Pra terkejut juga mendengar pertanyaan ini. Tetapi dia tidak mau terburu-buru menyimpulkan. "Namanya juga orang tua. Pelan-pelan saja kita menghadapinya. Jangan dibantah dulu. Sebaiknya setelah ini kita segera berunding dan memutuskan nanti akan bagaimana, lalu kita sampaikan kepada orang tuamu dan ibuku tentang rencana kita. Kalau menurutku sih, mending kita tinggal di rumah sendiri aja. Normal seperti pasangan lain. Berkeluarga kan butuh privasi."

"Hah? Tinggal serumah sama kamu? Di rumah sendiri? Jangan mimpi!"

Kali ini Pra benar-benar terkejut oleh pendapat ini. "Astrid, hal seperti ini terbuka untuk didiskusikan. Kita bisa..."

"Aku sudah mantap, nggak mau keluar dari rumahku.
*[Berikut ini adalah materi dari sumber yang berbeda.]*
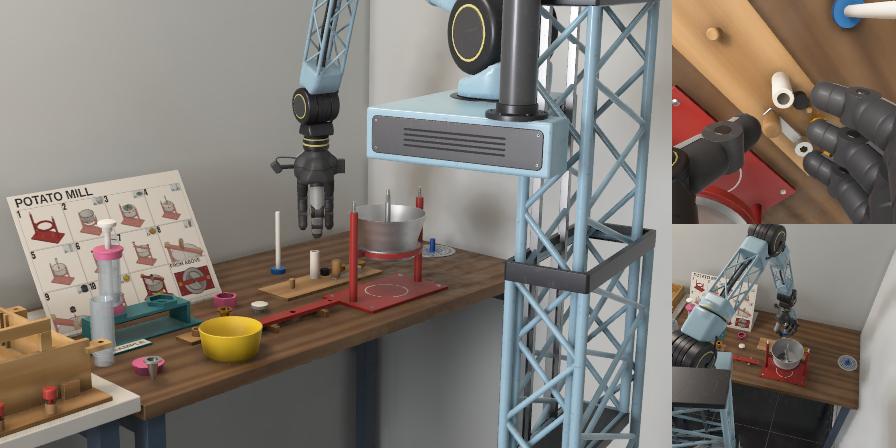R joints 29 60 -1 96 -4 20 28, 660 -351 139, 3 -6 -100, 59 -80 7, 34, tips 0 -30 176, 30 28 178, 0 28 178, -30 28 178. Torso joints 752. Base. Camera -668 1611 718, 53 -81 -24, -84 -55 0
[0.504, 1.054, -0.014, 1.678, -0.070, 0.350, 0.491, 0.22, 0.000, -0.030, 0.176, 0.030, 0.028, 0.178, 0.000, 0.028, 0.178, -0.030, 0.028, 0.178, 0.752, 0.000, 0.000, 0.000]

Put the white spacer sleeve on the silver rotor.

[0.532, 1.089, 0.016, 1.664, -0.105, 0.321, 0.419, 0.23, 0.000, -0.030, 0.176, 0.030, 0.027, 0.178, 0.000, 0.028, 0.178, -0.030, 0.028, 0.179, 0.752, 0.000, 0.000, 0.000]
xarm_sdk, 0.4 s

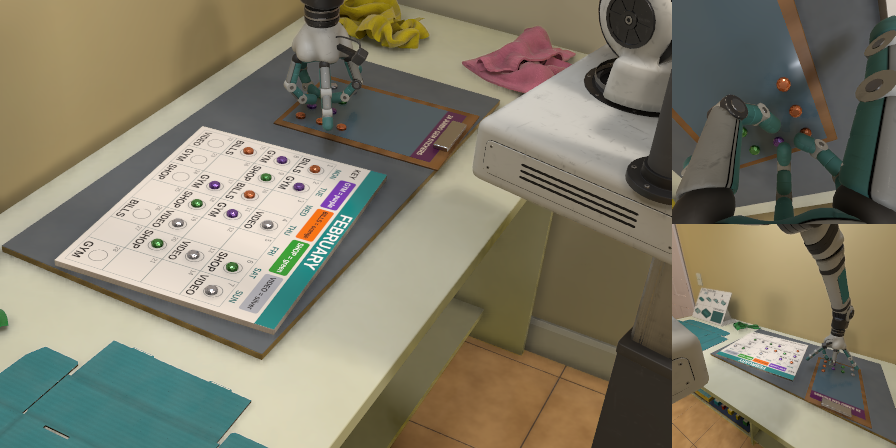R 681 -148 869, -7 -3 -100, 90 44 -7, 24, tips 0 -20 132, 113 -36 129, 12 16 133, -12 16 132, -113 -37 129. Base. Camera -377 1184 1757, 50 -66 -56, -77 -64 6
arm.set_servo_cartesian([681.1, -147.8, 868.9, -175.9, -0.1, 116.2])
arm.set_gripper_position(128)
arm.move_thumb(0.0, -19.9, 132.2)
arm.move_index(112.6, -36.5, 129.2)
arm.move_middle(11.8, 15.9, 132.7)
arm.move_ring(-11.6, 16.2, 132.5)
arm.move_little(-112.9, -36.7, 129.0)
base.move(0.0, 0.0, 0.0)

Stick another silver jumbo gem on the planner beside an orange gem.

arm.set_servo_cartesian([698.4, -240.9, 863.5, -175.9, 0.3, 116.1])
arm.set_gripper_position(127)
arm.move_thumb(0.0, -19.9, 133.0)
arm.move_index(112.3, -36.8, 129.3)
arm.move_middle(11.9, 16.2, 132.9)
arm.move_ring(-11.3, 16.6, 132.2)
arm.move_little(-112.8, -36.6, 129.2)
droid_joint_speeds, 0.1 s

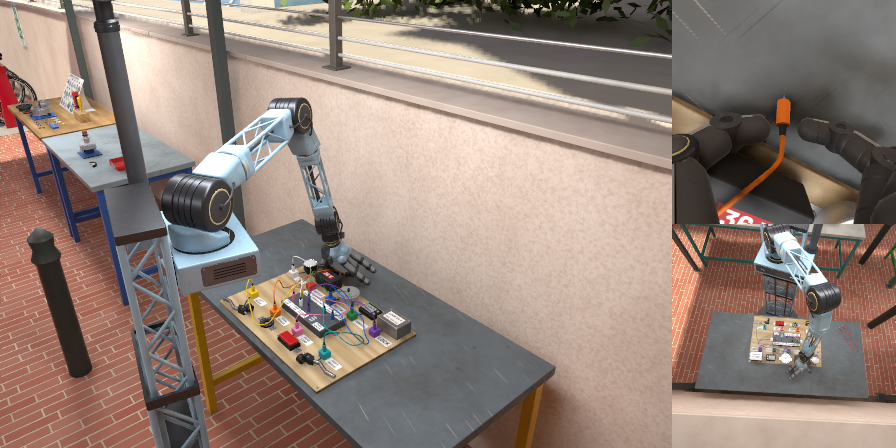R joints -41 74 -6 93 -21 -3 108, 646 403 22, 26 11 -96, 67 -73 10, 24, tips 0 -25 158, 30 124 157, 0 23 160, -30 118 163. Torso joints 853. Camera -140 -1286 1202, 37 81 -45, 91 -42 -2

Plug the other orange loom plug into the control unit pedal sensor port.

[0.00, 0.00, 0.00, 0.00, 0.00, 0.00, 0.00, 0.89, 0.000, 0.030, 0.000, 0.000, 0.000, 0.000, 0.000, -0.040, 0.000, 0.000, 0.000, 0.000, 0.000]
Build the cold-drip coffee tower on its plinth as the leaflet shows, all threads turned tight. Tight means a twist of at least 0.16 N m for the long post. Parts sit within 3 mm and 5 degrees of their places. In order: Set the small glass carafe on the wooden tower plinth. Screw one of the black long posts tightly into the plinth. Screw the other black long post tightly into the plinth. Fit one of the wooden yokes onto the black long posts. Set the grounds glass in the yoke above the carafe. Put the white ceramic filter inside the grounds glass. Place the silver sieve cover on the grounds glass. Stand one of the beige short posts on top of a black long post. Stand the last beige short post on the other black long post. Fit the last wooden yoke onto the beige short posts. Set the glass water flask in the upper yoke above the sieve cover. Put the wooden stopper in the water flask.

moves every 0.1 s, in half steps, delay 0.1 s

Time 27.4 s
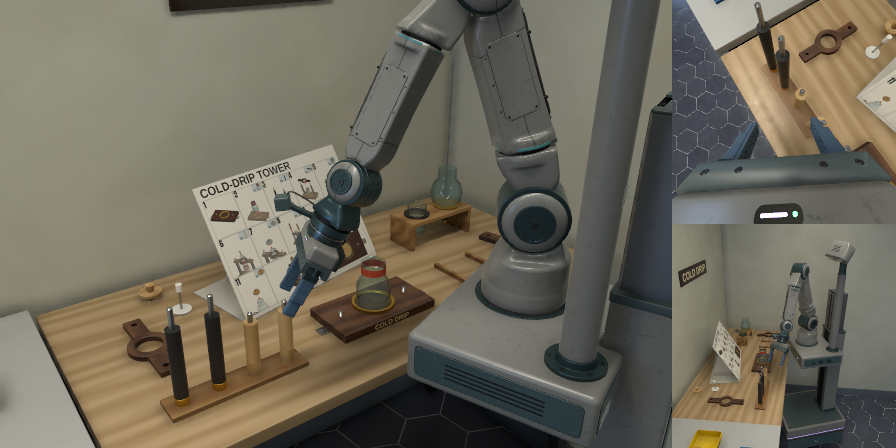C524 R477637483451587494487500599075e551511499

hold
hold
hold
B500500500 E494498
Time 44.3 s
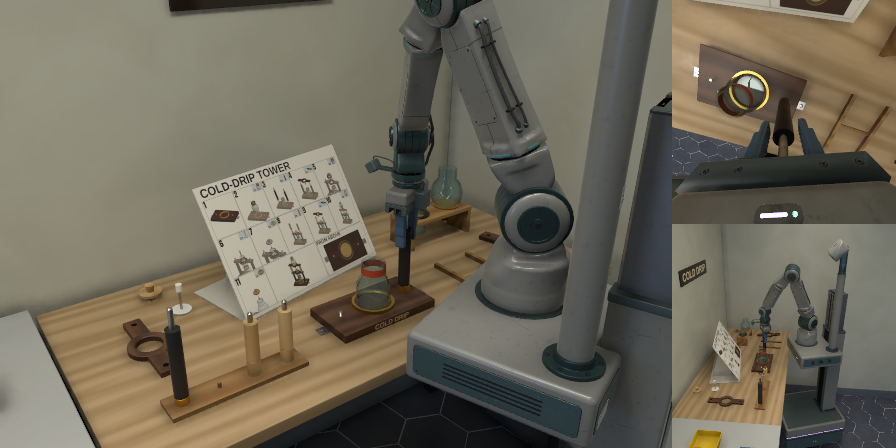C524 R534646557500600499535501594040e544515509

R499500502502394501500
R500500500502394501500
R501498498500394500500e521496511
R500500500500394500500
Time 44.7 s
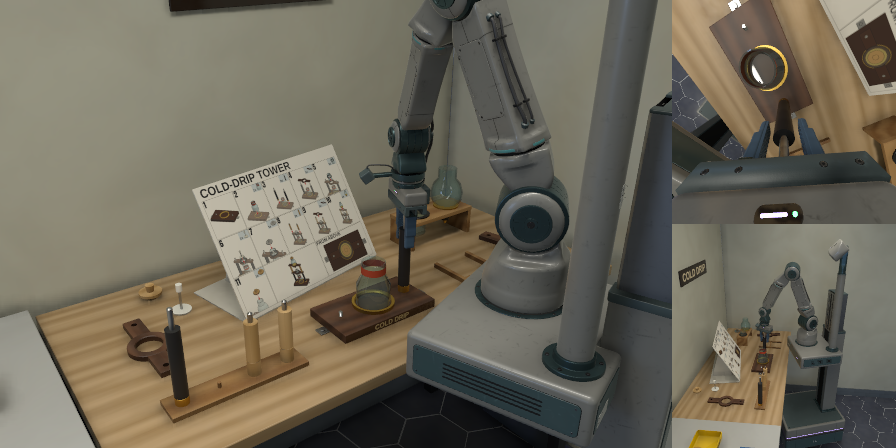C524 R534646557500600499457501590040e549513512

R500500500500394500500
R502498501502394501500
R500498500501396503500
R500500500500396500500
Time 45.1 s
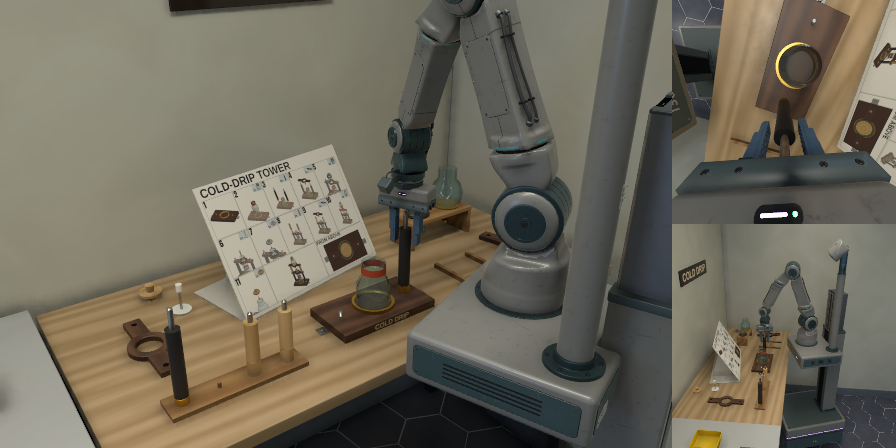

Aku nggak mau tinggal sama kamu, juga nggak mau tinggal di rumahmu."

Pra tertegun. "Tapi ini nggak masuk akal, Astrid."

"Apanya yang nggak masuk akal? Aku anak tunggal, Pra. Nggak mungkin aku tinggalin mama dan papaku begitu aja."

Dia anak tunggal, dengan orang tua lengkap yang bahkan masih aktif bekerja. Sedangkan Pra, ibunya janda yang...

Saat Pra masih bingung dengan jalan pikiran Astrid, perempuan itu sudah bersiap pergi. "Pikirin aja apa yang barusan aku bilang. Dan untuk urusan ini aku nggak mau ngalah."

Astrid pergi dengan meninggalkan pintu yang ditutup dengan kasar. Dan Pra yang terbengong-bengong, berdiri dengan bersandar pada meja rapat di ruangannya. Tak lama kemudian pintu terbuka lagi. Astrid? Ternyata bukan. Eki. Yang menghampirinya dengan senyum kecut tersungging di bibirnya.

"Apa juga kami bilang, Pra..."

***

Setelah meletakkan belanjaannya di kursi yang ada di dekat Steven, Neri mengatakan niatnya untuk memesan minuman.

"Biar aku saja, Ner," kata Steven.

Dengan sigap Neri menahan pria itu. "Nggak, biar aku saja. Emangnya kamu tahu apa mauku?" tanyanya sambil tersenyum meyakinkan. Lalu berjalan cepat menuju meja pelayanan. Emangnya itu Lidya mau dikemanain? Dia sampahmu, beresin sendiri dong, pikir Neri.

Sambil antre, pikiran Neri berputar cepat. Berusaha memahami karakter Steven yang terserak dalam bentuk kepingan-kepingan tak beraturan seperti puzzle di kepalanya. Belum terbentuk sempurna. Tetapi gadis itu mulai bisa meraba polanya.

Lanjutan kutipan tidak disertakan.